Given this limitation, this render
method is no longer necessary in PEP 501, given its recent updates.
Concatenation of template strings
As seen in the current implementation of TemplateLiteral.__add__
and TemplateLiteral.__radd__
, regular strings can be added as text to any template. As mentioned earlier, such such should be considered as source code for the target DSL. This introduces a potential injection vulnerability that can be hard to detect. Such support should be removed.

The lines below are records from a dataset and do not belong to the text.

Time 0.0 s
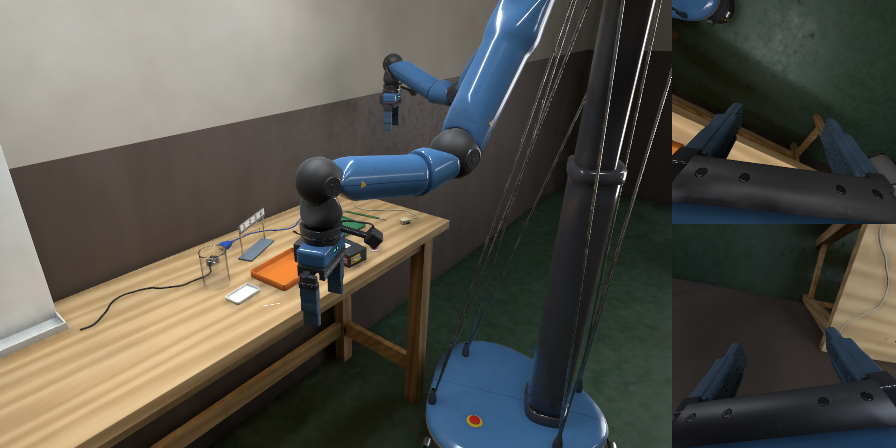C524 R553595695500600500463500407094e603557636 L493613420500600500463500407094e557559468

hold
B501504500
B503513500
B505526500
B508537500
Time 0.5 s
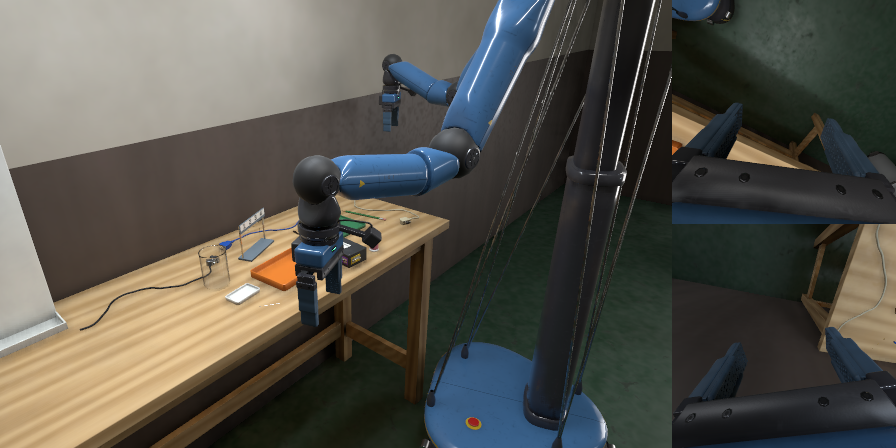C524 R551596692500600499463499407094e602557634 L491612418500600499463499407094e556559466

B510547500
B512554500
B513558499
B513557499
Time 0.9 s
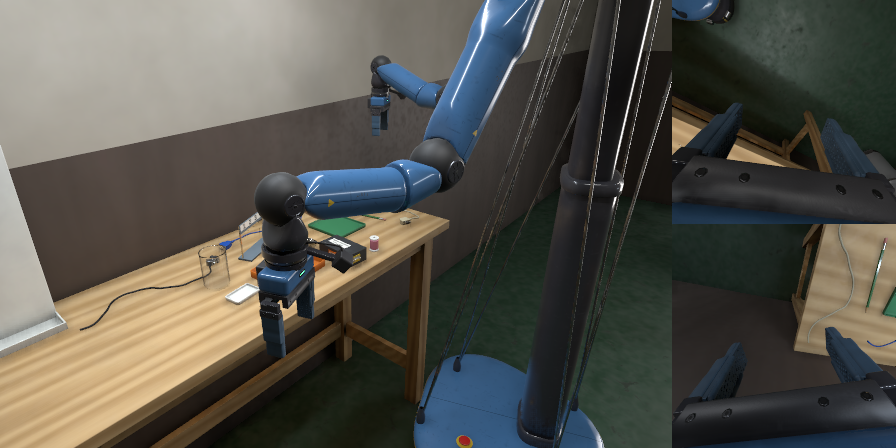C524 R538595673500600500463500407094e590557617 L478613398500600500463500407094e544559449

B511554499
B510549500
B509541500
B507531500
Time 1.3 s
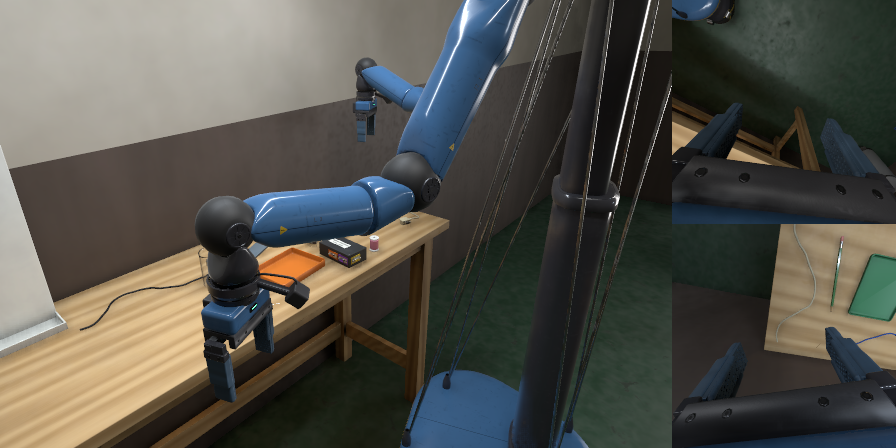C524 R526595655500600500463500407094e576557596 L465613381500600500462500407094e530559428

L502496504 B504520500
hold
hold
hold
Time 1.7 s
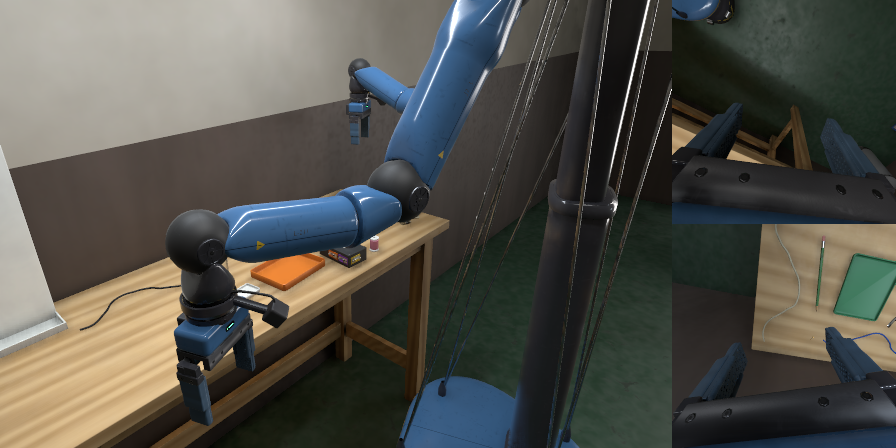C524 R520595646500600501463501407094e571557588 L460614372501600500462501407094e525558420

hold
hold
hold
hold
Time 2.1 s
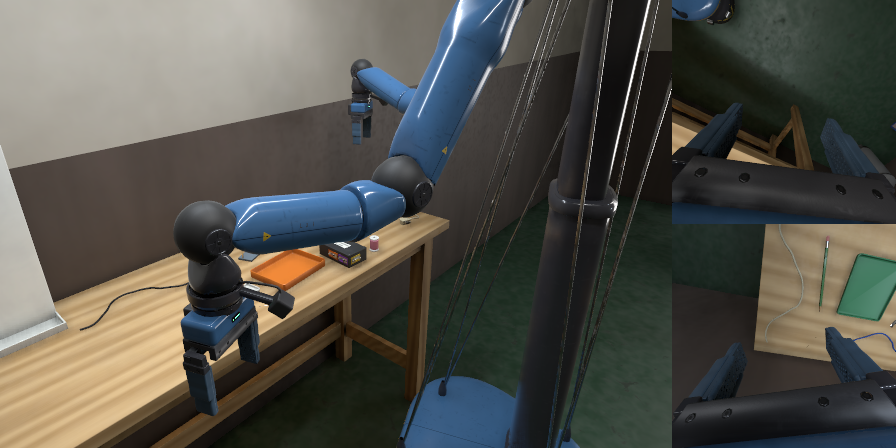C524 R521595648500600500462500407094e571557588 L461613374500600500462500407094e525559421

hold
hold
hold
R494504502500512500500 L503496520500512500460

In addition, arguably one should not concatenate source code at all in this way. A classic example in JavaScript is the following (run on Node) illustrates this point:
> function square(x) {
... return x * x
... }
undefined
> square(5)
25
> square + square
'function square(x) {\nreturn x * x \n}function square(x) {\nreturn x * x \n}'
One can also multiply the square
function (returns a NaN
) etc. While concatenation may suggest itself in SQL, say by adding a where clause, it can be easy to lose track of the required syntax, such as spacing. This also complicates how IDEs might provide support for typing the DSL source code, especially with respect to using +=
.
Instead, one can simply use interpolations to compose recursively the desired source code.

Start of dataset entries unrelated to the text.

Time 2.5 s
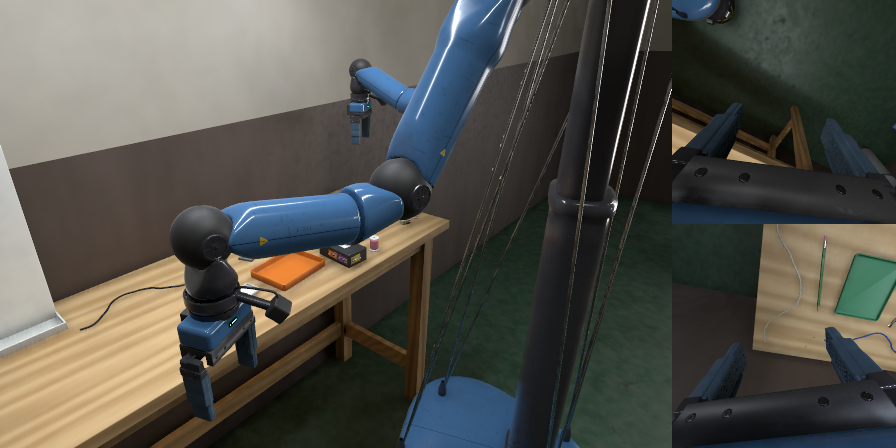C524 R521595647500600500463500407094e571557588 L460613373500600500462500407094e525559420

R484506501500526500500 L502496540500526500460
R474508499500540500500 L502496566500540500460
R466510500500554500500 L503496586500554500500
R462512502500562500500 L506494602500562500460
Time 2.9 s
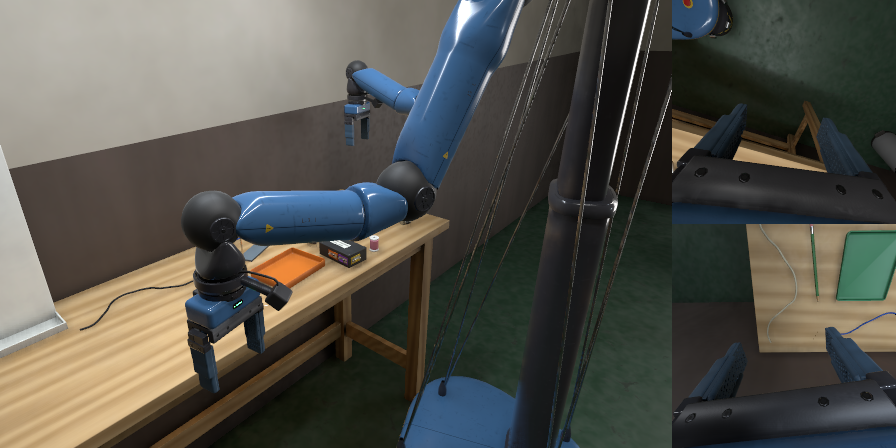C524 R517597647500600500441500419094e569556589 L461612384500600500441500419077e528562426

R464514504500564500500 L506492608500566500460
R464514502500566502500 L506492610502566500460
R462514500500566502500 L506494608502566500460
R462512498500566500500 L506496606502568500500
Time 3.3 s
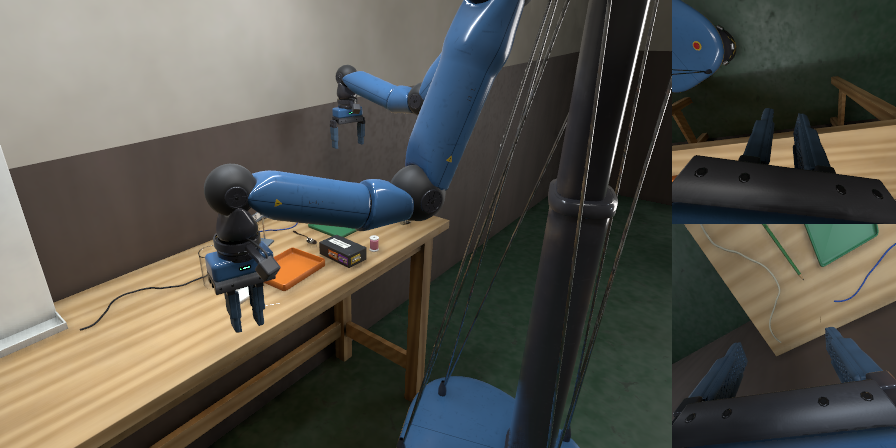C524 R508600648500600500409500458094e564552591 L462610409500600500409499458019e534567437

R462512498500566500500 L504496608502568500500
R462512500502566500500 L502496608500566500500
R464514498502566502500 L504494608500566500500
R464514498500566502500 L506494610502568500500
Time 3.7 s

Therefore, I suggest removing these methods - they promote a complicated composition scheme that often does not work for DSLs. In addition, removing these methods further simplifies the proposed Python equivalents of C code for PEP 501 by removing the need for a complicated merging process.

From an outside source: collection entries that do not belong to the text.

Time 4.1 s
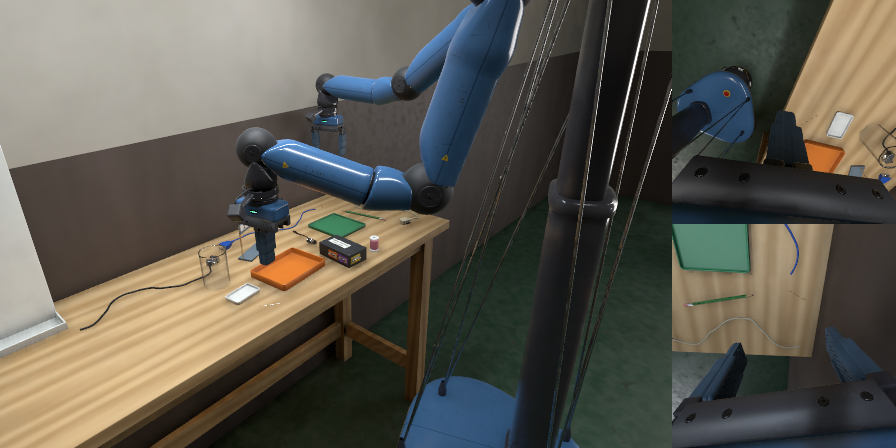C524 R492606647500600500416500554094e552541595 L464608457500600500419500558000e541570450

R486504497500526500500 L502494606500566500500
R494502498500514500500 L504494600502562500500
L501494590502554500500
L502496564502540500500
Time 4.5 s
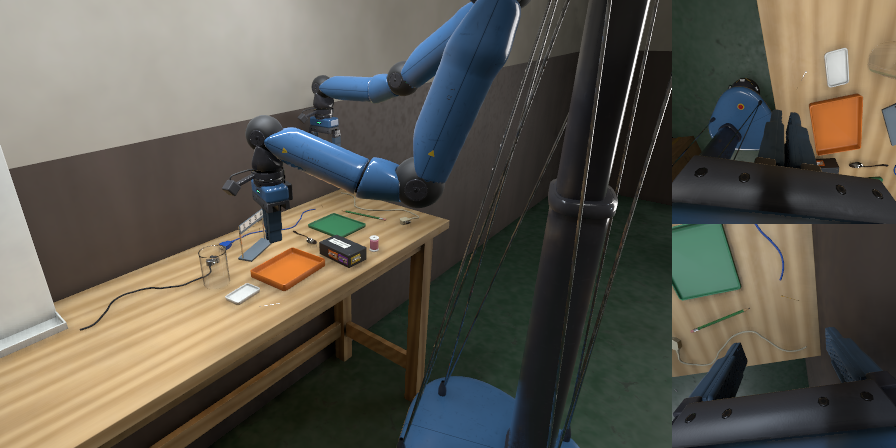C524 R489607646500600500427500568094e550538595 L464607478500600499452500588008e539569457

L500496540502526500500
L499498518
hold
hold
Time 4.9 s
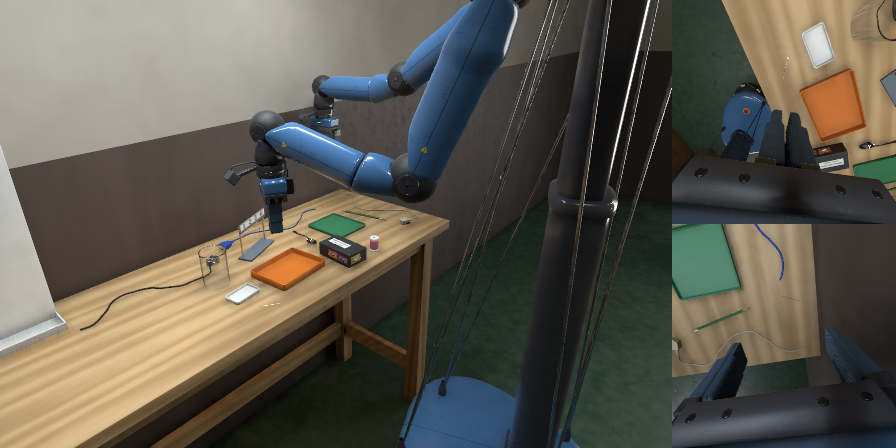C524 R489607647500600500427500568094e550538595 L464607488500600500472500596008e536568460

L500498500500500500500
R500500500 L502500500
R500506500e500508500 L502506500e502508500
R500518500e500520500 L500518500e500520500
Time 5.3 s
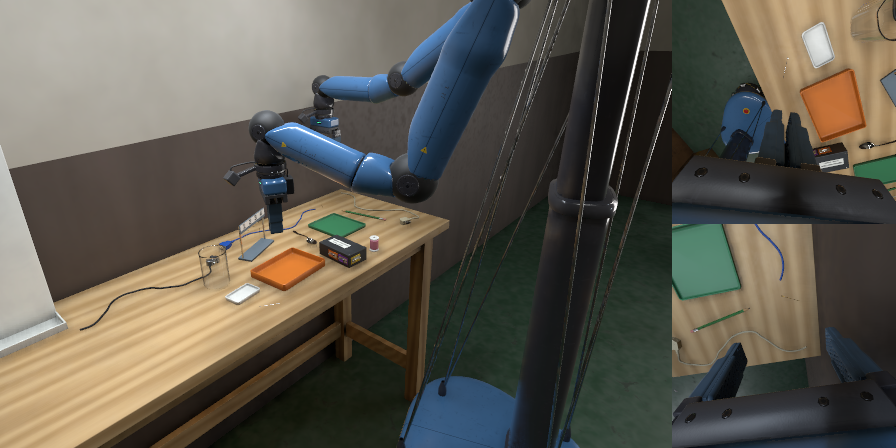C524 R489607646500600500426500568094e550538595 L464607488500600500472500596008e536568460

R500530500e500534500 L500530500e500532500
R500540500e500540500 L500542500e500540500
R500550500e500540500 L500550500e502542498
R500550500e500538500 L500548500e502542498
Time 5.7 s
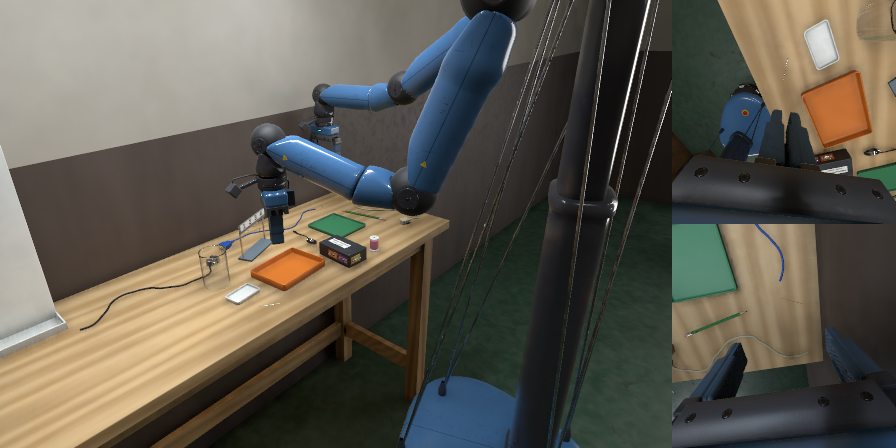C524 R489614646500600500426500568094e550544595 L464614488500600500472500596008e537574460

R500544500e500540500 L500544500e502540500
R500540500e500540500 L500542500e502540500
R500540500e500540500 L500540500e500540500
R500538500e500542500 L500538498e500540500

TemplateLiteral.__format__
injection attack
In order to support the near equivalence of format(t'...')
and f'...'
, a __format__
method is provided. However, this is also a potential vector for an injection attack as follows:
- Suppose that there is some variable
x
bound to a user-provided malicious value, eg ; drop student_tables;
or cat /etc/passwd
(complexified as necessary to get through).
- Further suppose that
y
is t'...{x}...
and y
is used in some function that provides HTML, SQL, etc, but without a template function, but instead uses the default __format__
. One example that might slip through, but of course we can complexify as necessary: vulnerable_function(f'{y}')
.
- Bang.
This method should therefore be removed. Templates should support repr
output, and possibly some sort of pretty printing. But we cannot use the default Template.render
which uses f-string formatting, namely the default callback for render_text
of str
.
!!custom
rendering
Such support is redundant. Simply do t'{custom(...)}'
. A similar observation is seen in PEP 498, but it decided to accept existing conversion support, much like PEP 750. However, we do not need to extend this further with this proposed change. See PEP 498 – Literal String Interpolation | peps.python.org
In addition, the relaxation of the parser support does allow for arbitrary composition of !!custom
with !r
, but it makes it difficult to follow. In addition, prolific use of conversion specifiers such as !()!custom!r
may make it difficult to read (“line noise”).
!()
lazy evaluation support
As mentioned earlier with respect to removing deferred evaluation of interpolations for PEP 750, this is not necessary. One can simply wrap the interpolation in a number of ways, including through frameworks. A prominent example is Django’s QuerySet
, which is lazy. Such support also can enjoy static type analysis.
In addition, PEP 750 provided additional analysis, thanks to the review from Jelle Zijlstra and reference implementation work by Dave Peck, to support annotation scope. !()
would presumably need this similar support for any class variables that use t-strings.